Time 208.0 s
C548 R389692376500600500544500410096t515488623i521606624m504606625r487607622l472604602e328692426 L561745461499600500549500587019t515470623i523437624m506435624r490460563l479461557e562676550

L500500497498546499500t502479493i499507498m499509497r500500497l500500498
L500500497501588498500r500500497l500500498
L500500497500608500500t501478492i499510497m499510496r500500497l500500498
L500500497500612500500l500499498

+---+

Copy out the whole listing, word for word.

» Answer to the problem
Time 208.0 s
C548 R389692376500600500544500410096t515488623i521606624m504606625r487607622l472604602e328692426 L561745461499600500549500587019t515470623i523437624m506435624r490460563l479461557e562676550

L500500497498546499500t502479493i499507498m499509497r500500497l500500498
L500500497501588498500r500500497l500500498
L500500497500608500500t501478492i499510497m499510496r500500497l500500498
L500500497500612500500l500499498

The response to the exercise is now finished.